So, if you want to move forward with investment from those who want to help you build your business, you need to make sure you have all of the tools in place first so you don't lose any of your rights or control.
The Investment Terms
There will always be some room for negotiation, as is a standard business practice, but there is no guarantee that investors will accept all or any of the terms you request. As a startup founder, you must weigh the potential of the investment to transform your business against the risk of losing control and possibly even the value of your equity.

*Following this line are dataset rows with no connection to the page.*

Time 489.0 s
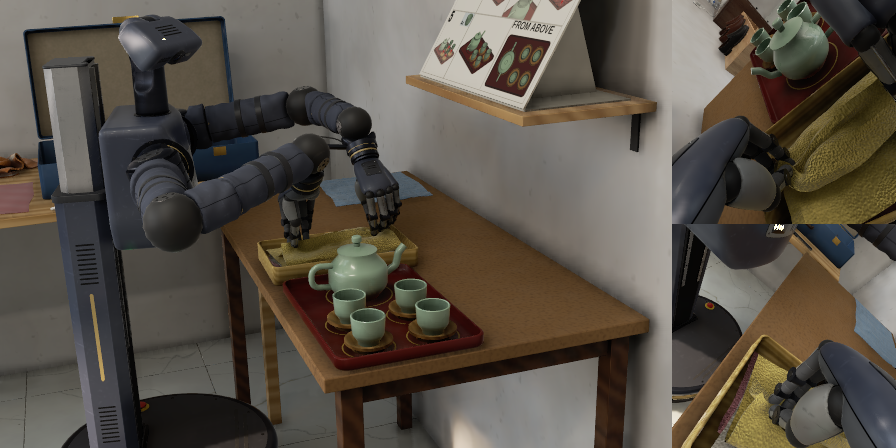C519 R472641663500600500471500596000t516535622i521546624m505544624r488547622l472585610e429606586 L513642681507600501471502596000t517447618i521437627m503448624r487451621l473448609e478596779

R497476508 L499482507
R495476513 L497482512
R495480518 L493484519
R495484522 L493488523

At this stage, there are no risks to be taken. If you're happy with the terms you want investors to agree to then you can proceed with those terms.

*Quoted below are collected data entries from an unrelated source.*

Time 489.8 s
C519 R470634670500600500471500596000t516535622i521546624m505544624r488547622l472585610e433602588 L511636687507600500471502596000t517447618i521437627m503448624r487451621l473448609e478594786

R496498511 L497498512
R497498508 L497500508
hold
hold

A list of terms founders should be on the lookout for
Here is a list of investment terminology you should be aware of in order to keep control and, more importantly, safeguard your business:
- Right to be a director (or to appoint one of your choosing)
You will almost certainly already be a director of the business as a founder, and this is a position you will want to keep for as long as you own shares in the business.
You'll want to double-check if the right includes the option to designate yourself or someone else. By including this right, you will continue to have influence and will be fully informed about the business.
- Restrictive Covenants
There's little point in not having them if it means you can leave the company at any time - possibly to work for a competitor.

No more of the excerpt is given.